Homework 2🔗

Due Date: Wednesday January 22, 9pm

Purpose To design small programs and practice using enumerated data.

Expectations

• You should submit three .rkt files, each containing your response to one of the 3 exercises below, via the Handin Server; the three assignments will all begin with "HW2-". We accept NO email submissions. Failure to submit a .rkt file will result in a 0.

• You are only allowed to use the language specified at the top of this page: failure to do so will result in a 0.

• You are only allowed to use the kinds of data definitions that have been covered in class.

• Your code MUST conform to the guidelines outlined in the style guide on the course website. The style guide may be updated as the semester progresses so please remember to read it before submitting each assignment.

• Unless otherwise stated, all data and functions you design must be designed according to the data and function design recipes (DR), resp., following all four steps in each case, with the exception of functions that call big-bang, for which you need no check-expects, as justified in class. All functions used inside big-bang must have check-expects, along with the other three steps of the design recipe.

  We will not walk you through the DR steps in each problem, nor request them individually and explicitly. Instead, review the data and function design recipes before starting this homework, and then have these recipes handy.

Graded Exercises

Exercise 1 Design the function divides? that takes two positive integers and determines if they divide evenly (as in, the remainder upon division is zero).

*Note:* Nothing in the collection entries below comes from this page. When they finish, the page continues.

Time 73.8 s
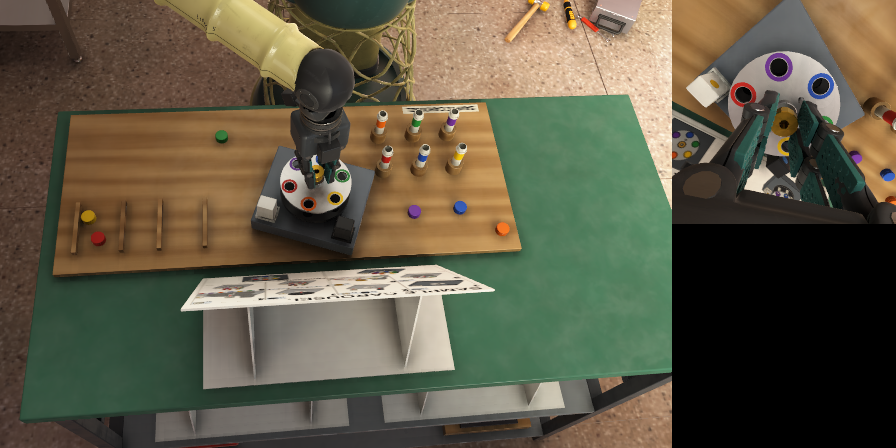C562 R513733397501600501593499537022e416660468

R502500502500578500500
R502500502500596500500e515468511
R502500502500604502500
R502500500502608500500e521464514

Hint: note that there is no constraint on the order in which the numbers are supplied.

Exercise 2 Consider the following data definition and interpretation (based on this information):

; A MauriceSendakBook is one of ...

; - "Chicken Soup with Rice (1962)"

; - "Where the Wild Things Are (1963)"

; - "Higglety Pigglety Pop! (1967)"

; - "In the Night Kitchen (1970)"

; - "Seven Little Monsters (1977)"

; Interpretation: the name and year of books authored by Maurice Sendak

• Define three distinct examples of a MauriceSendakBook.

• Write the template for a function that takes in a MauriceSendakBook.

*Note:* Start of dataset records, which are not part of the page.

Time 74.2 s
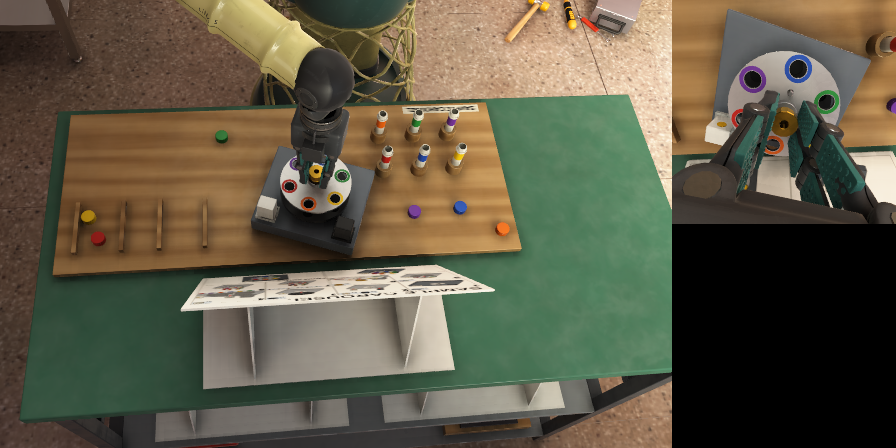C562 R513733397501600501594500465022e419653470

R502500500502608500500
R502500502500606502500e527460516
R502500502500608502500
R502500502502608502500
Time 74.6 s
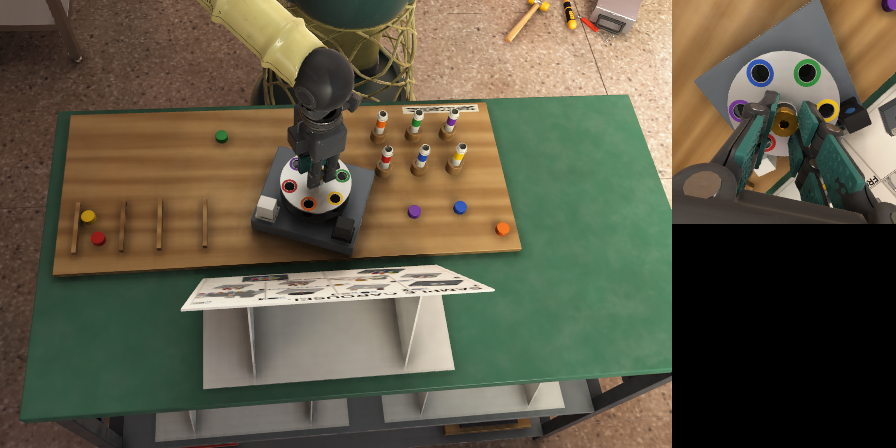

• Design the function next-book that takes in a MauriceSendakBook and returns the next most recent MauriceSendakBook (by year); if the function receives the most recent book it should return the oldest book.

• Design the function prev-book that takes in a MauriceSendakBook and returns the next oldest MauriceSendakBook (by year); if the function receives the oldest book it should return the most recent book.

• Design a World program that allows the user to press the arrow keys to "scroll" through Maurice Sendak books: pressing left goes to the previous book (by year; or the most recent if currently displaying the oldest), right goes to the next book (by year; or the oldest book if currently displaying the most recent). The program should display the current book as black text. Recall that you will need to use (require 2htdp/universe) to require the big-bang library.

The following exercise deals with the Collatz conjecture. In short, the Collatz conjecture says that a particular sequence of numbers, no matter the starting positive integer, will always end in the number 1. After the starting number, each subsequent term is determined as follows: if the previous number was even, the next number is one half the previous number; otherwise, the next number is three times the previous number plus one. For example, if the first number is 12:

• 12 is even, so next: 12 / 2 = 6

• 6 is even, so next: 6 / 2 = 3

• 3 is odd, so next: (3 * 3) + 1 = 10

• 10 is even, so next: 10 / 2 = 5

• 5 is odd, so next: (3 * 5) + 1 = 16

• 16 is even, so next: 16 / 2 = 8

• 8 is even, so next: 8 / 2 = 4

• 4 is even, so next: 4 / 2 = 2

• 2 is even, so next: 2 / 2 = 1 (done!)

Exercise 3 Your goal is to design a program that tests the Collatz conjecture.

• To begin, design the function next-collatz that takes a positive integer and produces the next number in the sequence.

• Now, design a function collatz that visually unfolds the sequence, starting at a supplied positive integer. At each step your program should show the current number, whether it is even/odd, and the arithmetic that leads to the next value (as exemplified above). The program should allow the user to read the text about each number in the sequence, and then press a key to see the next. If the Collatz conjecture holds (meaning, the term results in 1), the program should end and show a screen that acknowledges this fact.